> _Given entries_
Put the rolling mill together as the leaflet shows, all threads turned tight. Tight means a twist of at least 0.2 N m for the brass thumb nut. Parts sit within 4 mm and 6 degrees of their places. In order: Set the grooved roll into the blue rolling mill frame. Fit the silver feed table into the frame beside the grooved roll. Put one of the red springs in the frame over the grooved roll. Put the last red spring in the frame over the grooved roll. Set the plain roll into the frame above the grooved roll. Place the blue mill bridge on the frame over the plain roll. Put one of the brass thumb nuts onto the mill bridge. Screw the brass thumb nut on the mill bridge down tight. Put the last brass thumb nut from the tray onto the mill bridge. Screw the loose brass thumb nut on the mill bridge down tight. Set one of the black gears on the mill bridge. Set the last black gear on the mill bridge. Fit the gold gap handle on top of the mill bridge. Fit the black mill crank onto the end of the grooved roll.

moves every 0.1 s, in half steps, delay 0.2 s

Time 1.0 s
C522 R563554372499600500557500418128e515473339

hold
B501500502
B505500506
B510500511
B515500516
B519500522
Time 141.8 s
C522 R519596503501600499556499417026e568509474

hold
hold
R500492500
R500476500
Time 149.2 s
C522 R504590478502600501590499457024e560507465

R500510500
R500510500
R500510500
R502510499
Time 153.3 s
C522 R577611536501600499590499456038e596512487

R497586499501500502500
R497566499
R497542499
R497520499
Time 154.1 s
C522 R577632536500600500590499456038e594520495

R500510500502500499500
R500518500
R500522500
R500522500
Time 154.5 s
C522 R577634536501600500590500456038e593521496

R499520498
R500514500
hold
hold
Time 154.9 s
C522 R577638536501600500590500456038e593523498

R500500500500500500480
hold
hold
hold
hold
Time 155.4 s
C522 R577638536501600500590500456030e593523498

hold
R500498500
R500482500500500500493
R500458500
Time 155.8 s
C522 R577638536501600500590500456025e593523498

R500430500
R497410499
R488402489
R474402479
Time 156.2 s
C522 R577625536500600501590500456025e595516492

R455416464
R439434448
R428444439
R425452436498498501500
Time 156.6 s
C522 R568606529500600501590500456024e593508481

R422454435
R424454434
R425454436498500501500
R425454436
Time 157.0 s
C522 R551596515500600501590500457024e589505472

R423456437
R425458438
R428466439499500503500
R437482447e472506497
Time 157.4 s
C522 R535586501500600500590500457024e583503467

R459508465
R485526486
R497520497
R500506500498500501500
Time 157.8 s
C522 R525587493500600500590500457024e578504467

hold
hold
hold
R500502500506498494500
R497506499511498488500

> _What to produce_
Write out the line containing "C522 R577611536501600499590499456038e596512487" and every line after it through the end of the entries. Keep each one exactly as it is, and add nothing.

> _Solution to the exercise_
C522 R577611536501600499590499456038e596512487

R497586499501500502500
R497566499
R497542499
R497520499
Time 154.1 s
C522 R577632536500600500590499456038e594520495

R500510500502500499500
R500518500
R500522500
R500522500
Time 154.5 s
C522 R577634536501600500590500456038e593521496

R499520498
R500514500
hold
hold
Time 154.9 s
C522 R577638536501600500590500456038e593523498

R500500500500500500480
hold
hold
hold
hold
Time 155.4 s
C522 R577638536501600500590500456030e593523498

hold
R500498500
R500482500500500500493
R500458500
Time 155.8 s
C522 R577638536501600500590500456025e593523498

R500430500
R497410499
R488402489
R474402479
Time 156.2 s
C522 R577625536500600501590500456025e595516492

R455416464
R439434448
R428444439
R425452436498498501500
Time 156.6 s
C522 R568606529500600501590500456024e593508481

R422454435
R424454434
R425454436498500501500
R425454436
Time 157.0 s
C522 R551596515500600501590500457024e589505472

R423456437
R425458438
R428466439499500503500
R437482447e472506497
Time 157.4 s
C522 R535586501500600500590500457024e583503467

R459508465
R485526486
R497520497
R500506500498500501500
Time 157.8 s
C522 R525587493500600500590500457024e578504467

hold
hold
hold
R500502500506498494500
R497506499511498488500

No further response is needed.